When the caller hangs up, the final media frame arrives, the WebSocket closes, and the buffered PCM is flushed to a WAV. There is no special marker inside the last frame — its shape is identical to every other media frame; stream end is signalled by the stop event (and the subsequent socket close), not by the frame contents. In this real example, sequenceNumber: 274 was the final frame — its payload happens to be all 0xFF bytes (L16 -1, i.e. silence as the carrier wound the call down), but that is a property of the audio at that instant, not an end-of-stream indicator:
Final media frame, immediately followed by socket close + WAV flush
{
  sequenceNumber: 274,
  streamId: "7f169b6e-130d-46a3-b135-e1cc342c1ca2",
  event: "media",
  media: {
    track: "inbound",
    timestamp: "1778574098786",
    chunk: 274,
    payload: "/////////////////////////////////////////////////////////8="
  },
  extra_headers: "{}"
}
WAV recording saved: /home/user/bun/recordings/call-2026-05-12T08-21-33-347Z.wav
Do not detect end-of-call by inspecting media.payload (e.g. looking for all-/ base64 or all-0xFF bytes).
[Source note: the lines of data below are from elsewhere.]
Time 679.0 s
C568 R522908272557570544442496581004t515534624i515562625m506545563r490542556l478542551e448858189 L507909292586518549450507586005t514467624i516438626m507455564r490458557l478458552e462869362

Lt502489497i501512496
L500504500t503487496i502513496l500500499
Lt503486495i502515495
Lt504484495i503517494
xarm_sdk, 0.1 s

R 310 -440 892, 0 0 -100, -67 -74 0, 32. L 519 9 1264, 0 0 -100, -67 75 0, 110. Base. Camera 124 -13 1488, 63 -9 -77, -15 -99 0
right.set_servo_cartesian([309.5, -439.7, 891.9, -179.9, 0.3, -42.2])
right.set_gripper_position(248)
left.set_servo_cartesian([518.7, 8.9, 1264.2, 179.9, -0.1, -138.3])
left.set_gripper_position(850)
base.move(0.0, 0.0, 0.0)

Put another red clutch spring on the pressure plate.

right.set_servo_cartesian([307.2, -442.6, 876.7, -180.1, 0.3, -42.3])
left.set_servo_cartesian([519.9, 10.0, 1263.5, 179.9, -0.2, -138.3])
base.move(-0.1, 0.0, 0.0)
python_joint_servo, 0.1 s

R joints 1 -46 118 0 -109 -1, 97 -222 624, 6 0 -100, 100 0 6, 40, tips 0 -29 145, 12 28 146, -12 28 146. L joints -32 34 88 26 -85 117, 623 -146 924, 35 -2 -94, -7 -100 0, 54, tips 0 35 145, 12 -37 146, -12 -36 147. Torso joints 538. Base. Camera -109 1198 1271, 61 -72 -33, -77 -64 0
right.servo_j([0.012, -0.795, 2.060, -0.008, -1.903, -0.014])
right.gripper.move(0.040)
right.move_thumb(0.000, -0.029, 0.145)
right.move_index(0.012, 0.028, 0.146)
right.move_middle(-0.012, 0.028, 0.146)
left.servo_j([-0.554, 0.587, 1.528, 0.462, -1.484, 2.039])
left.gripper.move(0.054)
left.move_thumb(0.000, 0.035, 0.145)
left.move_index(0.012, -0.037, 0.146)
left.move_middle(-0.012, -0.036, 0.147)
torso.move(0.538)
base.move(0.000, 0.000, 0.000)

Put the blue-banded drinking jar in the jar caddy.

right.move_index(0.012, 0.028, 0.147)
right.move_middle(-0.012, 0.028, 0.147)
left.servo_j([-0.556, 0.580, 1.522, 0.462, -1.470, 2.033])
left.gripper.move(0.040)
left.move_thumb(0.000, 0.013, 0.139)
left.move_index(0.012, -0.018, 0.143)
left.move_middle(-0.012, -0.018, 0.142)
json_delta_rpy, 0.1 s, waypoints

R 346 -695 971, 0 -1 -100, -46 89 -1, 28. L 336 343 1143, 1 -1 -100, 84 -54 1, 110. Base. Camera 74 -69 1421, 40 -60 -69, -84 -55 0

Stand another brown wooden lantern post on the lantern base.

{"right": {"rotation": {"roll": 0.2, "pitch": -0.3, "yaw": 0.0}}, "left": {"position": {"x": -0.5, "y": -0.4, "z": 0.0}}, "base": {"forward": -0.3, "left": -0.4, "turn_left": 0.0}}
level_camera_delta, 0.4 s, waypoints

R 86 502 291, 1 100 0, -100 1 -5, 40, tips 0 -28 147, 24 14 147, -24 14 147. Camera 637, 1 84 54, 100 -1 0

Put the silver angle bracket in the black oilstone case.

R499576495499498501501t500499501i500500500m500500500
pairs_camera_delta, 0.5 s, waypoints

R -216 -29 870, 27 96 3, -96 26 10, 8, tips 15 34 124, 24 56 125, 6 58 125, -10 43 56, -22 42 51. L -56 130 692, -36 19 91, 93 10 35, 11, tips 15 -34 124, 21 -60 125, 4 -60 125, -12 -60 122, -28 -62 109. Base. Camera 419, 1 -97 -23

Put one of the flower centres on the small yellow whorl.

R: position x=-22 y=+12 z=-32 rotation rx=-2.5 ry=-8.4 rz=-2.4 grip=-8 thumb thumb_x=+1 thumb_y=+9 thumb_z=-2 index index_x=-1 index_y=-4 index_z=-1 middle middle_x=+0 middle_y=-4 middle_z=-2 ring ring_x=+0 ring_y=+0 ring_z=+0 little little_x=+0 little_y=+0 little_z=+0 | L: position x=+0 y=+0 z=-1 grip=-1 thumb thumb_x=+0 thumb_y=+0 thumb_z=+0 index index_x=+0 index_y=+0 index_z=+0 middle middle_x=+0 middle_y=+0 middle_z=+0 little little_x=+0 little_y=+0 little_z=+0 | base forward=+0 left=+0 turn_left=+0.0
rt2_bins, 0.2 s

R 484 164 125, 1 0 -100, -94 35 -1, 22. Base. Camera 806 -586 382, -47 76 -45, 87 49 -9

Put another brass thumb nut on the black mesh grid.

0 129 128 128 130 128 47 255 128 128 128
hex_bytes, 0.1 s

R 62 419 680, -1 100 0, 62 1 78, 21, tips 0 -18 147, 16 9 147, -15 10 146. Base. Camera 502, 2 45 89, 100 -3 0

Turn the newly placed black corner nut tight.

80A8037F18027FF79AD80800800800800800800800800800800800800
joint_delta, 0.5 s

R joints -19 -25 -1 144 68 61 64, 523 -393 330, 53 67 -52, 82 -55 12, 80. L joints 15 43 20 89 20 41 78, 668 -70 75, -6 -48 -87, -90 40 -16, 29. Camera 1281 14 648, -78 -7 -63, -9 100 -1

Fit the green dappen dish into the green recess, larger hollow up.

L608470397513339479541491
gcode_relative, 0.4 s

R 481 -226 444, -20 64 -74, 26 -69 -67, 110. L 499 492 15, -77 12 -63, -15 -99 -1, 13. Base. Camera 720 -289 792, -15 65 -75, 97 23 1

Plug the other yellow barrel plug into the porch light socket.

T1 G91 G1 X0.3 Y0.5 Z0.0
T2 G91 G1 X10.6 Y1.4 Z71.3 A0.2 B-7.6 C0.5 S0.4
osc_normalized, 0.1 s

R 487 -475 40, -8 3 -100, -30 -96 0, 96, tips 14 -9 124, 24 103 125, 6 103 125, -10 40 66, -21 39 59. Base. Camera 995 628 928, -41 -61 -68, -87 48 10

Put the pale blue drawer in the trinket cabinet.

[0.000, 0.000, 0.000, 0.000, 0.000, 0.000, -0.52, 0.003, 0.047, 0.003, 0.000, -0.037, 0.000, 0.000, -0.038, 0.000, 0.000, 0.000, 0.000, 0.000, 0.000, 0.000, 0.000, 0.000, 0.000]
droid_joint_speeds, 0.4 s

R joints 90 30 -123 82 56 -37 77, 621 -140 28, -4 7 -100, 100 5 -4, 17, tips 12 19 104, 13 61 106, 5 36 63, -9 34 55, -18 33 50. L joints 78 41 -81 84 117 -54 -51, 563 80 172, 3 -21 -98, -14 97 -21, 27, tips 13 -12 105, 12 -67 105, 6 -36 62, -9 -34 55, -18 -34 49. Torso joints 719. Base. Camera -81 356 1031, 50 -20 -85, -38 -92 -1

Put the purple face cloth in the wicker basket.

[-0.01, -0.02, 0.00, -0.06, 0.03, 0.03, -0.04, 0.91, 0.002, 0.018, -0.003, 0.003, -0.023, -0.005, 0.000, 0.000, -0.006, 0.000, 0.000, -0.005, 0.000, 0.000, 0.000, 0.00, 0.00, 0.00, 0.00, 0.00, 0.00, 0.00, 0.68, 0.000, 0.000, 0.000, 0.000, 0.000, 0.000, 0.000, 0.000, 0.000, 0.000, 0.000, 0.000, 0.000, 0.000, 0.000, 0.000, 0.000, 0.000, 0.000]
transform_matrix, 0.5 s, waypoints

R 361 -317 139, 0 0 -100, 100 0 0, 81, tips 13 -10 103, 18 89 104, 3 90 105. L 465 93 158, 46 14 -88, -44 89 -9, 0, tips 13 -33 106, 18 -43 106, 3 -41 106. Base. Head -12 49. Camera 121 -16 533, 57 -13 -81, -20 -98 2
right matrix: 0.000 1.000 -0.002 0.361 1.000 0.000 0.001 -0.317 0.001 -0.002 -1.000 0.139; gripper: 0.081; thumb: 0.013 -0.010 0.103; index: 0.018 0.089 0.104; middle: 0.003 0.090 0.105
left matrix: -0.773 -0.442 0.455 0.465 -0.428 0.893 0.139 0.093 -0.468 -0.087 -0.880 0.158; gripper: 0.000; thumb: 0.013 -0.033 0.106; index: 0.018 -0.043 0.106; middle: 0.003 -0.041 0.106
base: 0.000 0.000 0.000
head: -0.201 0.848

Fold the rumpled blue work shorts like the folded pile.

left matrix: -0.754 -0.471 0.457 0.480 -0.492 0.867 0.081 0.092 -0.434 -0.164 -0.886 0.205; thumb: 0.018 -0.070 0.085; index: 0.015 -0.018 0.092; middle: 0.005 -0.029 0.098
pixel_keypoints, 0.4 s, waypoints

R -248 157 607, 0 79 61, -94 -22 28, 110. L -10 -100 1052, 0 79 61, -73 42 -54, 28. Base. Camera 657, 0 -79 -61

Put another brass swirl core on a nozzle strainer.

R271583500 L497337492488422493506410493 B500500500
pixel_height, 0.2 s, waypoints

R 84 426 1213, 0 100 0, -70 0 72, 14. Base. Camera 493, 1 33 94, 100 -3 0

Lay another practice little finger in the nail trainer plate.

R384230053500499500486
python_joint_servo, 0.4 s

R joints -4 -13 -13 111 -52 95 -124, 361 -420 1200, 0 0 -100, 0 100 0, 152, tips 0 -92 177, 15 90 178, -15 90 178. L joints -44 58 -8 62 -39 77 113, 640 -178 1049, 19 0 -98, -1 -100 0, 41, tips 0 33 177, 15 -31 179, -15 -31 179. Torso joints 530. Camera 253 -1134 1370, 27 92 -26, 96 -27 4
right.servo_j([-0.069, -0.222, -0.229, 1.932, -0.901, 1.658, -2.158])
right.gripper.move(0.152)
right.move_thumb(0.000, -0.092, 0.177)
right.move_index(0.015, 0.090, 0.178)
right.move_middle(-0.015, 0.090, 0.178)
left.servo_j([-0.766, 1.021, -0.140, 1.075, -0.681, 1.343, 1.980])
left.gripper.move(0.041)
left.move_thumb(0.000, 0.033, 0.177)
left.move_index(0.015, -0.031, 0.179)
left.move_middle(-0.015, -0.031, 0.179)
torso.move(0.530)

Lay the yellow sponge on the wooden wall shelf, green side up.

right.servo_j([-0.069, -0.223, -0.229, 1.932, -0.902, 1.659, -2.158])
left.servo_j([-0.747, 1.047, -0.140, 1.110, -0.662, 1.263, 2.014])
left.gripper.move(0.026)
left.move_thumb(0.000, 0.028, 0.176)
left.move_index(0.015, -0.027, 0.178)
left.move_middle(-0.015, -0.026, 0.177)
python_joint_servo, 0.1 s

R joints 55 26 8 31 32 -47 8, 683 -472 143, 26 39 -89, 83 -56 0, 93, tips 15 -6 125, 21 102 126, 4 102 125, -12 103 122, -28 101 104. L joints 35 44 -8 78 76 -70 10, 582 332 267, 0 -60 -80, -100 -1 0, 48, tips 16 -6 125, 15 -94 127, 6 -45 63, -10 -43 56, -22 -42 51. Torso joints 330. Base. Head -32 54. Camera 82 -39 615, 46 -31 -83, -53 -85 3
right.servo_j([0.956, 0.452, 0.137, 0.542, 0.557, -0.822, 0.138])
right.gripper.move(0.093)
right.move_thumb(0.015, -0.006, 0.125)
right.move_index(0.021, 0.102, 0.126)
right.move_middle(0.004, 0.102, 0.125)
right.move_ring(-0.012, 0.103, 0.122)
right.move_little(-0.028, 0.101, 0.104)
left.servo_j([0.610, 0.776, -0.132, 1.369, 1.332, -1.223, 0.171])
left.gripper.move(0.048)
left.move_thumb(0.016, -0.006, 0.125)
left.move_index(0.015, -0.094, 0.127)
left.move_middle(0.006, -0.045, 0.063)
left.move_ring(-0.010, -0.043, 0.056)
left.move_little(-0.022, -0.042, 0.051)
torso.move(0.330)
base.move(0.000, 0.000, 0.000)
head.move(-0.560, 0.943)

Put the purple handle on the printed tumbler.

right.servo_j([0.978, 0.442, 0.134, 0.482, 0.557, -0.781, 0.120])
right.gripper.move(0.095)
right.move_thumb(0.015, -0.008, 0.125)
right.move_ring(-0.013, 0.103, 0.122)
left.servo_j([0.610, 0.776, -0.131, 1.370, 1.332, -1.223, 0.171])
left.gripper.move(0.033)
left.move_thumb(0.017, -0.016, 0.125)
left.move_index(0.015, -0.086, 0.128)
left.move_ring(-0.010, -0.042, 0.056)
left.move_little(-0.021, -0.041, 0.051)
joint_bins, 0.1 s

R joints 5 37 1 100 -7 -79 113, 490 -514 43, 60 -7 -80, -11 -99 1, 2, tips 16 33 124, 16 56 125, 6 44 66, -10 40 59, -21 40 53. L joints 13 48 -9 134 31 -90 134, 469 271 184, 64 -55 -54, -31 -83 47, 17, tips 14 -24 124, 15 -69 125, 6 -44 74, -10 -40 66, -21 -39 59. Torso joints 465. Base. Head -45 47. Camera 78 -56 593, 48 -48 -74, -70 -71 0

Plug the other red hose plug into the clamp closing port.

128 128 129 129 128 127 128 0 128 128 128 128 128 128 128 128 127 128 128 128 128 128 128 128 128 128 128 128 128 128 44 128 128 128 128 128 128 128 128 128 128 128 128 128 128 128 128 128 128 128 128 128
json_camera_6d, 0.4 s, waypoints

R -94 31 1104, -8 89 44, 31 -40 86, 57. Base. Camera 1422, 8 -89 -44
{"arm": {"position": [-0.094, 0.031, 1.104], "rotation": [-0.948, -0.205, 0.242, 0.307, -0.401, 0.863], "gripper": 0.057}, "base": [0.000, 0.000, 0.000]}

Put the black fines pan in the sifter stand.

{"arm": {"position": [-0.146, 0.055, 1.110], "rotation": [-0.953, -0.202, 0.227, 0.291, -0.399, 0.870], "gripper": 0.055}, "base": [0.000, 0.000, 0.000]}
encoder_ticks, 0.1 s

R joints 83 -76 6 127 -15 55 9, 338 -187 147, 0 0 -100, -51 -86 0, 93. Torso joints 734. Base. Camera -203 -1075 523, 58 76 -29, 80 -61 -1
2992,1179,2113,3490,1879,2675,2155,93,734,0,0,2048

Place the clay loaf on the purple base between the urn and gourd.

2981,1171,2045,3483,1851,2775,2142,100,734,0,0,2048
That pattern is just silence at 8 kHz L16 — it can appear mid-call during any pause. The only reliable end-of-stream signals are:
  1. The stop event on the WebSocket — see Stream events.
  2. The WebSocket close event itself.
  3. The StopStream status callback POSTed to your statusCallbackUrl.
The example server flushes the WAV in its close handler, which is why the “WAV recording saved” line is the last log entry of a call.

Audio format

The example’s <Stream> element negotiates:
  • Encoding: L16 (linear 16-bit PCM, network byte order)
  • Sample rate: 8000 Hz
  • Channels: Mono
  • Chunk size: 20 ms (320 bytes per frame at 8 kHz L16)
For agent use cases, switch to μ-law by adding contentType="audio/x-mulaw;rate=8000" to the <Stream> tag — the JSON envelope is unchanged, only the bytes inside media.payload differ.
PropertyL16μ-law
contentTypeaudio/l16 (this example)audio/x-mulaw;rate=8000
Bit depth16-bit8-bit
Bytes per 20 ms frame320160
Byte orderNetwork (big-endian) — swap to little-endian for WAV PCMn/a

Output files

recordings/call-YYYY-MM-DDTHH-MM-SS-MMMZ.wav
webhook-events.log
Each WebSocket connection produces a timestamped WAV. Webhook events are appended as one JSON line per event with a receivedAt timestamp.

Extending it

To turn this sink into a full agent, send these frames back over the same socket — see the linked protocol pages for the exact JSON shape:
  • playAudio — queue a 20 ms chunk for playback.
  • checkpoint — mark end of an utterance; Vobiz replies with playedStream once it’s actually played.
  • clearAudio — drop queued audio on barge-in; Vobiz replies with clearedAudio.
  • stop — terminate the call leg from the WebSocket side without a second REST round-trip. Equivalent REST option: POST /audio-streams/.../stop.